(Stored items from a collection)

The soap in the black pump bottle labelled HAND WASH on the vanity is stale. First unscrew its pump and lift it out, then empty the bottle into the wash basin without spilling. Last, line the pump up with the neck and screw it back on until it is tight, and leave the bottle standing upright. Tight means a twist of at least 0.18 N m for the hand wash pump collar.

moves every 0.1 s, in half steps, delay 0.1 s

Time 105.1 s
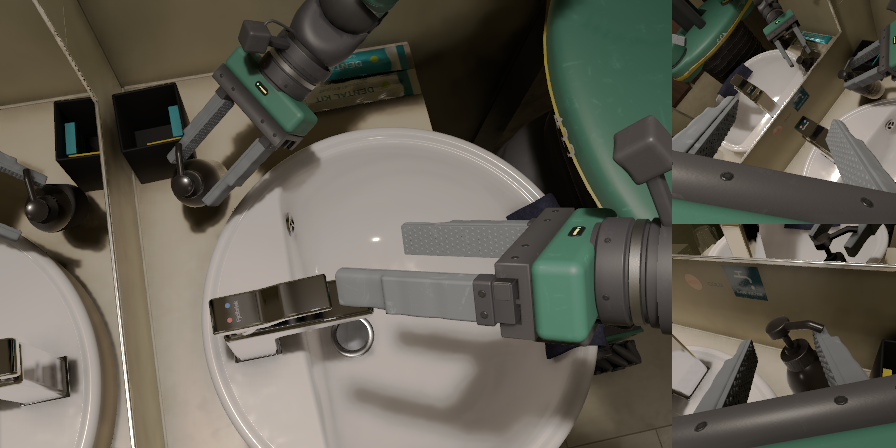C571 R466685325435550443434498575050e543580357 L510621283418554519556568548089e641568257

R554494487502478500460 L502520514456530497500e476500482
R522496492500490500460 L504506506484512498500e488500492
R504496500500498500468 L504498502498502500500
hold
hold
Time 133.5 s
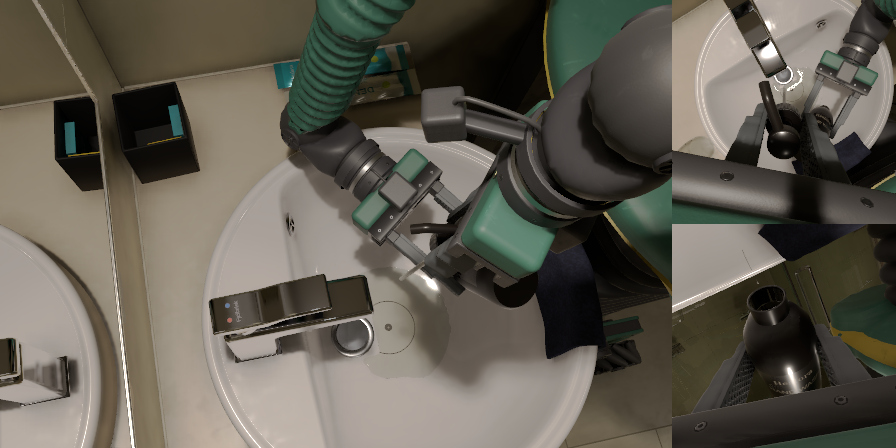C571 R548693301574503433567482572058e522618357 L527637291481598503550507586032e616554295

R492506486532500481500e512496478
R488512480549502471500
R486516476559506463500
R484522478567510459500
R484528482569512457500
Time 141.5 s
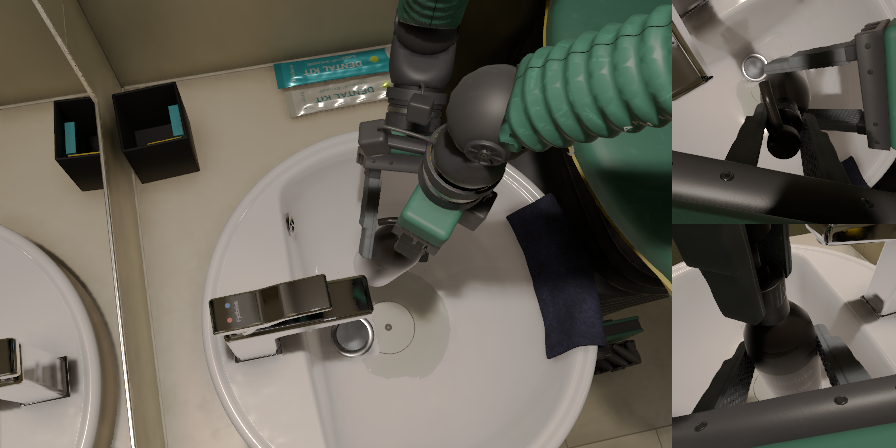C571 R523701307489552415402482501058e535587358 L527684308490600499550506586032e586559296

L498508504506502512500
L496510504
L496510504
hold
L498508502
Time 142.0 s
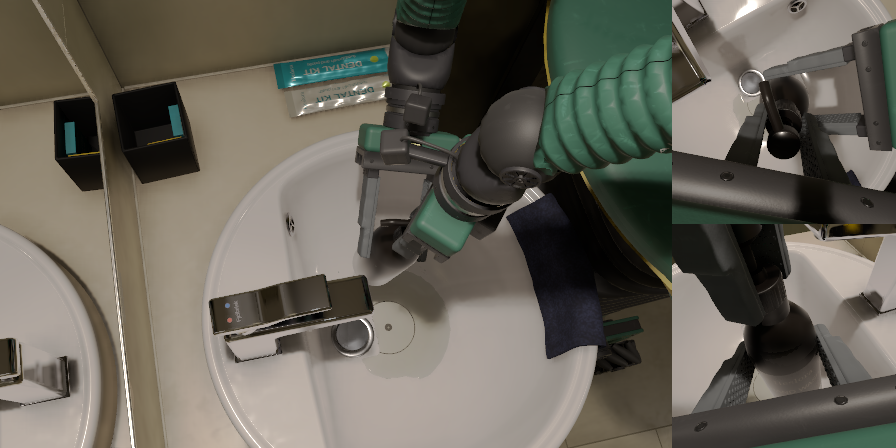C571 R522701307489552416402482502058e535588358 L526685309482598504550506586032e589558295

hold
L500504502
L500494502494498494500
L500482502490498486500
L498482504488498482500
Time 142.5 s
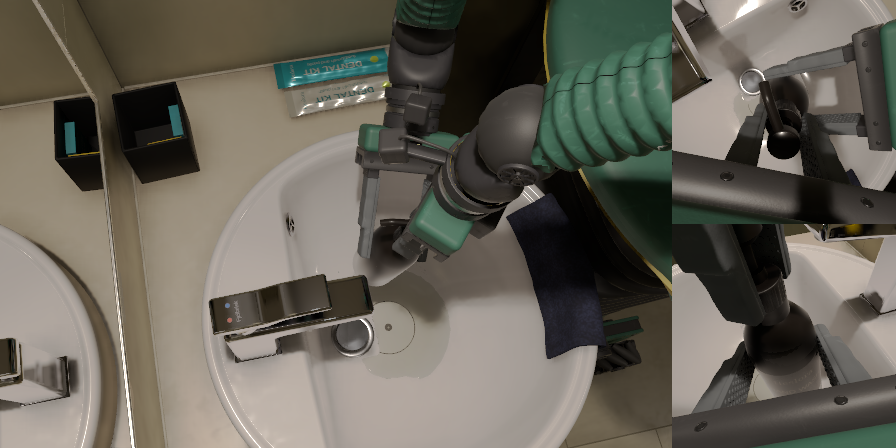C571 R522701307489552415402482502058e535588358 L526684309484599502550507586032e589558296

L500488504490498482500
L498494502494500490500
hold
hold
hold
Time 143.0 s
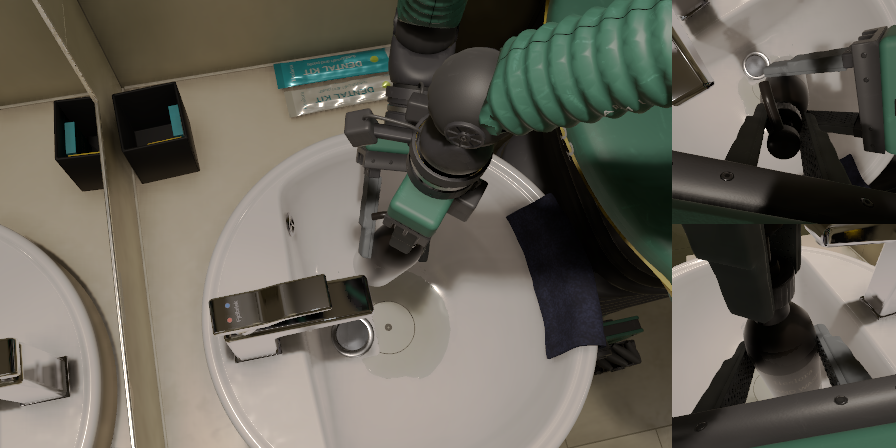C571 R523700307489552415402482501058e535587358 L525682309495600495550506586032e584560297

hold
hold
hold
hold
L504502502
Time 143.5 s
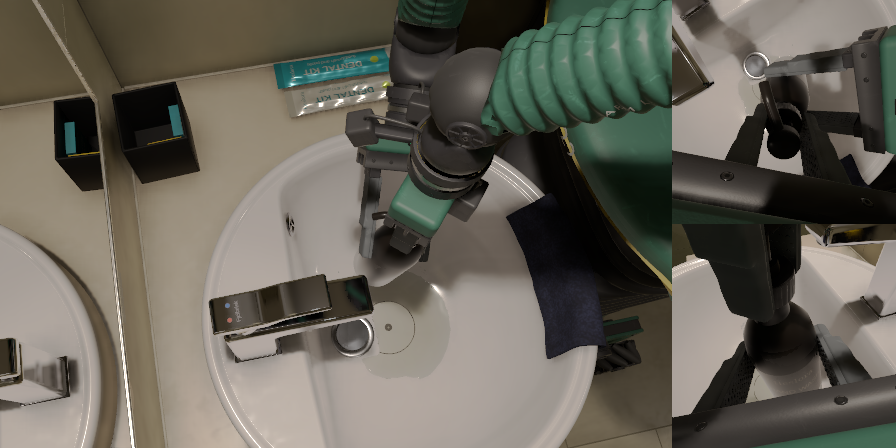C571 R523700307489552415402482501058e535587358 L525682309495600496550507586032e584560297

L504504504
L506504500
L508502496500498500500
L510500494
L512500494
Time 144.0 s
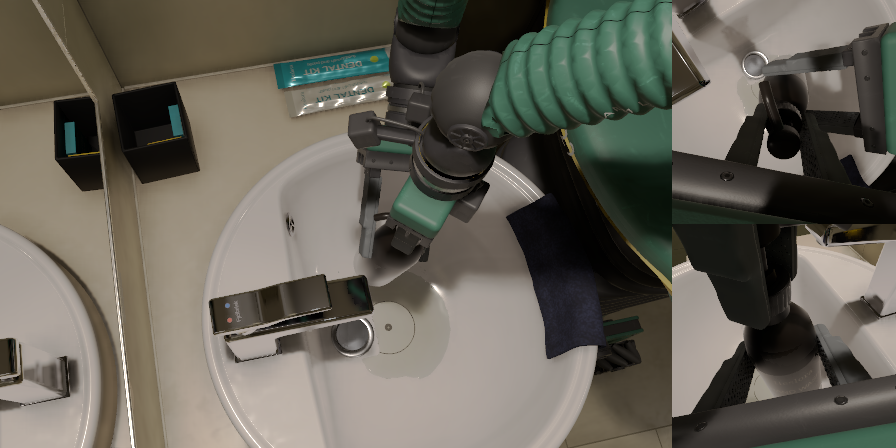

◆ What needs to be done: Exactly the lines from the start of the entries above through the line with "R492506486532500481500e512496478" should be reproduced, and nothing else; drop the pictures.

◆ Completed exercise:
The soap in the black pump bottle labelled HAND WASH on the vanity is stale. First unscrew its pump and lift it out, then empty the bottle into the wash basin without spilling. Last, line the pump up with the neck and screw it back on until it is tight, and leave the bottle standing upright. Tight means a twist of at least 0.18 N m for the hand wash pump collar.

moves every 0.1 s, in half steps, delay 0.1 s

Time 105.1 s
C571 R466685325435550443434498575050e543580357 L510621283418554519556568548089e641568257

R554494487502478500460 L502520514456530497500e476500482
R522496492500490500460 L504506506484512498500e488500492
R504496500500498500468 L504498502498502500500
hold
hold
Time 133.5 s
C571 R548693301574503433567482572058e522618357 L527637291481598503550507586032e616554295

R492506486532500481500e512496478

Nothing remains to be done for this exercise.